Я отключала проектор все еще трясущимися руками, когда ко мне заглянула Людмила Ивановна.
– Извини, но ты бы не могла пояснить, как ты обычно используешь на уроках работу в группах и какое внимание уделяешь межпредметной связи? Народ просит… Если что – тебя зовут Марина Павловна.
– Я уже запомнила, как меня зовут. Сейчас приду.
– Не сейчас, а бегом!
* * *
В актовом зале раздавался гул, слишком сильный даже для большого сборища педагогов. Из дверного проема выскочила та самая учительница в сиреневой кофте, на этот раз бледная и напуганная, и бросилась к нам с Ленкой, которая присоединилась ко мне по пути.
– Девчонки, у нас человек умер!
– Кто?!
– Ваш директор.
– Как?!
– Комментировал реформу образования, неожиданно сел на пол, сказал, что накатила слабость, потом упал, подергался в судорогах и умер. Мы думали, что это эпилепсия, пытались чем-то помочь, но даже врачей вызвать не успели.
– Пена изо рта была?
– Не видела. Сами посмотрите, он там лежит, возле сцены.
Уже не первый раз рядом с нами умирает какое-нибудь начальство. Впору подозревать Ленку в причастности к этим смертям.

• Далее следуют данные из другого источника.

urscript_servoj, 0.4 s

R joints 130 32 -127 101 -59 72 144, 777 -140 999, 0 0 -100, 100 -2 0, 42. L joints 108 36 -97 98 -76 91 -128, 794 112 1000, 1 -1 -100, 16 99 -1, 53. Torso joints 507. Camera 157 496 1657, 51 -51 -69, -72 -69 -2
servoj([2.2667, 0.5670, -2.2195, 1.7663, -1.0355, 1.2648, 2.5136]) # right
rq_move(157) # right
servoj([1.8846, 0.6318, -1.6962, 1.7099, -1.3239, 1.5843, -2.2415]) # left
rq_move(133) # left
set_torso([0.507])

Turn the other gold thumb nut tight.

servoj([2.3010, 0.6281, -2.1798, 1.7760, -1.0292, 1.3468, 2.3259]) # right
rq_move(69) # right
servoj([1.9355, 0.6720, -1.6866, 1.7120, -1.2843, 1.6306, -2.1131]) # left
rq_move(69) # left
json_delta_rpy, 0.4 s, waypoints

Наш актовый зал был хоть и небольшой, но красивый. Свежий ремонт, большие окна по обеим сторонам, новые стулья с обивкой под кожу – все это производило благоприятное впечатление. Но сейчас его омрачал труп у подножия низкой сцены. Директор лежал на спине, раскинув руки и согнув одну ногу. Люди в сознании так не лежат. Я присела рядом и пощупала его руки. Ледяные. Как будто пришел только что с мороза.

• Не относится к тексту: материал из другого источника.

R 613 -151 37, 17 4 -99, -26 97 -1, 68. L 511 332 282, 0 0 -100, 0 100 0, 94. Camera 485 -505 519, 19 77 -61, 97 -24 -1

На мокрой, очень потной кисти виднелось пятно темно-красного цвета. Неужели так быстро стали образовываться трупные пятна? Я закатала директорский рукав. На предплечье было четыре небольших кровоизлияния, судя по виду, совсем свежих. Ленка украдкой сфотографировала их на телефон, пользуясь всеобщей суматохой.
Кое-какие странности сразу бросались в глаза: во-первых, почему покойник весь мокрый, во-вторых, что за странные кровоизлияния у него по всему телу? На лице и другой руке тоже проступили пятнышки.
Нет, конечно, это не может быть геморрагическая лихорадка – у нас не Тропическая Африка – но откуда-то же берутся эти кровоизлияния! Я поспешно встала и вытерла руки о собственные брюки. Учителя нашей школы сразу замолкли и насторожились. Я не стала сеять панику и вслух предполагать, что директор помер от какой-то инфекции – у нас и так по школе конъюктивит гуляет с начала года. Я просто попросила всех отойти подальше и вызвать «Скорую».
– Второй раз за час поедут, – проворчала Людмила Ивановна и послушно взялась за телефон. Как и ожидалось, диспетчер не поверила еще одному вызову, но завуч включила интонацию настоящего учителя, которой машинально подчиняются все, и нам пообещали бригаду. Галина Михайловна ушла встречать медиков, а мы с Ленкой еще раз осмотрели тело. С покойника мощным потоком стекал холодный пот, прикоснуться невозможно. Очень подозрительно.
Неужели отравление?
Стоит ли оставить свои измышления при себе или поделиться ими с врачами? Скорее уж, рассказывать придется полиции. Кто поверит, что мужчина лет сорока пяти умер в один момент своей смертью? Как минимум один допрос нам обеспечен.
Мы бестолково переминались с ноги на ногу в коридоре, возле актового зала, когда Галина Михайловна привела за собой бригаду врачей.
– Стойте здесь, сейчас посмотрим вашего пациента. Пропустите полицию, когда она подъедет, – приказал высокий носатый врач средних лет. Его мы помнили еще по делу об убийстве министра на экзамене.